De resto, ambas as celebrações seguem no essencial o mesmo rumo que vai da leitura de um testamento à encenação da condenação cuja forma de execução, apesar do seu aspeto lúdico, não exige o rigor da autenticidade, pois em geral o boneco que o representa é armadilhado com fogo pirotécnico para poder rebentar e por fim queimar, quando a narração bíblica nos descreve um enforcamento. Em ambas as situações, na serração da velha e na queima do judas, o boneco a ser executado também faz a representação de alguém a quem se procura visar com a crítica social, não passando atualmente em muitos casos de uma mera brincadeira inofensiva sem a carga que noutras épocas a mesma representava.
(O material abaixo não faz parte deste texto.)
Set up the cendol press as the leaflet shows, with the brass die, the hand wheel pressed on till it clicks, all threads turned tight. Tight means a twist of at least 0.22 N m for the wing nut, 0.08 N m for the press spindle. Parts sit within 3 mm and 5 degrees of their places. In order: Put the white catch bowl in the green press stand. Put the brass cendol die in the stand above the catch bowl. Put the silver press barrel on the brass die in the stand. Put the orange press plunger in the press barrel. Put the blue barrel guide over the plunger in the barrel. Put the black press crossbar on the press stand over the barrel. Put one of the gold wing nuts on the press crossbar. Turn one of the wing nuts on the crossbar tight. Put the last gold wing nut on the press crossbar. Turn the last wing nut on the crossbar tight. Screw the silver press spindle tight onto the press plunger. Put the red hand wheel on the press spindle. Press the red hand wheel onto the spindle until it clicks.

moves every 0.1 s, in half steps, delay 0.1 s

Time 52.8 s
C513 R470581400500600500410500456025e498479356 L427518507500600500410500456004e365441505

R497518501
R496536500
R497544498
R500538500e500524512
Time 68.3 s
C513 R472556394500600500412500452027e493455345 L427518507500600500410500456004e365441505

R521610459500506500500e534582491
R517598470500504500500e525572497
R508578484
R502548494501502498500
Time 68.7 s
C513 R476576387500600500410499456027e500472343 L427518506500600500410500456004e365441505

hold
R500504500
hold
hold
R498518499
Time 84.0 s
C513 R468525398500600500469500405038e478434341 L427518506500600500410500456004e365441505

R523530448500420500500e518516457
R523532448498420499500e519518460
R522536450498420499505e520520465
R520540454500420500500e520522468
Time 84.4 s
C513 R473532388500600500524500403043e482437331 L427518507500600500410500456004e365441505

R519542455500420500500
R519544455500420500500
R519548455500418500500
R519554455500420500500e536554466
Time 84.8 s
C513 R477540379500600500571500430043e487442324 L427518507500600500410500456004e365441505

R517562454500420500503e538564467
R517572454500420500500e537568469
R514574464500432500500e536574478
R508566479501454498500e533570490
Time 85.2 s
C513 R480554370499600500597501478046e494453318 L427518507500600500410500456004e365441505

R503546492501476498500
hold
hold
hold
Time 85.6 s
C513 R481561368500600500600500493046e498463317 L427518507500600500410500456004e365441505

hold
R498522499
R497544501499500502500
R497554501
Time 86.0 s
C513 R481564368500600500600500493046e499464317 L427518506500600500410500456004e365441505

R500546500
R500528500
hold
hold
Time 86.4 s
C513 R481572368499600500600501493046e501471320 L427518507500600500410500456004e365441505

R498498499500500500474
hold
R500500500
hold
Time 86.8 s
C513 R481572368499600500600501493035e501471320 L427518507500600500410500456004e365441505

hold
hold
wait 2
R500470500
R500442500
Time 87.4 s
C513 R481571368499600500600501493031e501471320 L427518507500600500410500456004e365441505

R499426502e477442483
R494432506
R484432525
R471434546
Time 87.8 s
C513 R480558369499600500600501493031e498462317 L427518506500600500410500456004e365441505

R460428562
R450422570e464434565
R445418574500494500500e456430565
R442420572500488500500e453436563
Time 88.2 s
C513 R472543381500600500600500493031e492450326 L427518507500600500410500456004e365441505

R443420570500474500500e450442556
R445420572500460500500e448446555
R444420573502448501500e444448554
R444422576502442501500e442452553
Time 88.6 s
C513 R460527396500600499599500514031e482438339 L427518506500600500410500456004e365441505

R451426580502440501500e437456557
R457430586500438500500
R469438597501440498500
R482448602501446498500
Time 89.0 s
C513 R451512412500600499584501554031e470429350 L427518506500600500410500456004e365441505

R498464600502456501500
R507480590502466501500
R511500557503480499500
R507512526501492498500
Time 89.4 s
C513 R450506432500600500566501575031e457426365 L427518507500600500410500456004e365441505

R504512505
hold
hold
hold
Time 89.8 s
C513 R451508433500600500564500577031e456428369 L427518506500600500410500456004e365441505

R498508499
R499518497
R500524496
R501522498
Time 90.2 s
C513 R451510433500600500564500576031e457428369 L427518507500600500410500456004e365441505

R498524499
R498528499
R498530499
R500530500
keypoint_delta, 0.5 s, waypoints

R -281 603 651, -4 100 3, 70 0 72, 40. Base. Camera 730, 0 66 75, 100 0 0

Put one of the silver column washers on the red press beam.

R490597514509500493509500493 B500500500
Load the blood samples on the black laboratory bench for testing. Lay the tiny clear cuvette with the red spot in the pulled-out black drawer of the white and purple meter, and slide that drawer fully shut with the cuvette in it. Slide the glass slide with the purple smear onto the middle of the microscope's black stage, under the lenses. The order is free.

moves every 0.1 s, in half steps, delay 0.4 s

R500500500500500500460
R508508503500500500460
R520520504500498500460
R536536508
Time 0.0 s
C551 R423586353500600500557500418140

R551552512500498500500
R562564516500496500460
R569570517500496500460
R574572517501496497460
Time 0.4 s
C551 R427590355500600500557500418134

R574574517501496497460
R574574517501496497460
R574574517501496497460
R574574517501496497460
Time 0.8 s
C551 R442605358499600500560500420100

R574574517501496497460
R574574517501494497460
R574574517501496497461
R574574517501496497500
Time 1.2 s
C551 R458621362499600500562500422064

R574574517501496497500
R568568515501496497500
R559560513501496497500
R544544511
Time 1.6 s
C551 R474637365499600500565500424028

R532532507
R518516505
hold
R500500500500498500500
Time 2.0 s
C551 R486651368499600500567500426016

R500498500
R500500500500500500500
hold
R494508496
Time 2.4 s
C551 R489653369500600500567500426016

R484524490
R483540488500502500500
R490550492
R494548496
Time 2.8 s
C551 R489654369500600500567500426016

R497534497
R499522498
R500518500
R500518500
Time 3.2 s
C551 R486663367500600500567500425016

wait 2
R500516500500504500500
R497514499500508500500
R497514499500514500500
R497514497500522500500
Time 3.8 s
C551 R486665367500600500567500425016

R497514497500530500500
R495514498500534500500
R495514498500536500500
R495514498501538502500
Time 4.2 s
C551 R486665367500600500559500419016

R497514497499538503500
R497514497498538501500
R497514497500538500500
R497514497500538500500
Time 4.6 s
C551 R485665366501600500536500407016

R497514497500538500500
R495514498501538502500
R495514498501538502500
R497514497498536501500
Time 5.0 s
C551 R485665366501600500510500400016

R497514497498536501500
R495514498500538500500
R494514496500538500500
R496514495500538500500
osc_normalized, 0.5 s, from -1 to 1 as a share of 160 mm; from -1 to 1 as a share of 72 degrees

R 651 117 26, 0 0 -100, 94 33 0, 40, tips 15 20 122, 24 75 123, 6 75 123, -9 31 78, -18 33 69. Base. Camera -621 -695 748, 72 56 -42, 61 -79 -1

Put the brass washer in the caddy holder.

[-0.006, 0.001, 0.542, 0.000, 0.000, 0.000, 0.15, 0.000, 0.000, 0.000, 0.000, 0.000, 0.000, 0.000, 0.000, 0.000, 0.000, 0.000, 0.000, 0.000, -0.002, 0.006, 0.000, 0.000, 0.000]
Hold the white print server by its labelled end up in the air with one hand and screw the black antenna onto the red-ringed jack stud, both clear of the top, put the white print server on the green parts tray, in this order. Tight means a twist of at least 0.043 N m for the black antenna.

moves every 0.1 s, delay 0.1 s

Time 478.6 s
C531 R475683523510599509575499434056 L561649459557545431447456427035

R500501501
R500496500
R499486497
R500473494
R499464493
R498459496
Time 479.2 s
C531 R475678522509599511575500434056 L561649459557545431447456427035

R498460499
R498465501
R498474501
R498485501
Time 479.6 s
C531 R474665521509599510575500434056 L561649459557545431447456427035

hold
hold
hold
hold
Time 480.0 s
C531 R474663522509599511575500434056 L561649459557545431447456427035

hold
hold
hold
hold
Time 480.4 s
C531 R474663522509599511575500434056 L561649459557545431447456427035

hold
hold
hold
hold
Assim, de uma representação simbólica da separação do ano velho em relação ao que acabava de nascer por meio de um ato de serração, estas festividades adquiriram ainda um carácter social que através da ação crítica se procurava exorcizar os males do ano velho aqui simbolizado na figura de uma "velha", aliás da mesma forma que se procedeu durante todo o inverno e sobretudo durante o período carnavalesco onde toda a ordem social foi virada do avesso de modo a afastar os maus espíritos que povoam esta época do ano, associada à morte dos vegetais. E como a mentalidade antiga liga a morte à vida em vez de a separar, a natureza renasce sempre a partir da morte tal como ao inverno sucede invariavelmente a primavera.

É sábado e véspera de dia de Páscoa. Como de costume, as margens do rio Lima oferecem-nos um entardecer tranquilo onde o sol que se esconde para os lados de Viana espalha sobre as águas os seus raios como longas madeixas ruivas. Na Praça de Camões perfilam-se os bonecos que vão ser "executados" após a leitura do respetivo testamento. O bojo está recheado de fogo produzido pelos pirotécnicos da região, por sinal dos mais conceituados a nível internacional. O povo junta-se. Faz-se a leitura do "testamento do judas" onde se descobrem algumas verdades e, eis então que lhe é pegado o fogo. O boneco começa por rodopiar até que, uma quantidade maior de pólvora que é armazenada na cabeça o faz finalmente explodir. No dia seguinte é dia de aleluia e o povo vai, com a cruz florida, percorrer os caminhos da aldeia e visitar amigos e familiares onde a cruz é dada a beijar. É o compasso pascal, uma das tradições de grande beleza em toda a região de Entre-o-Douro-e-Minho!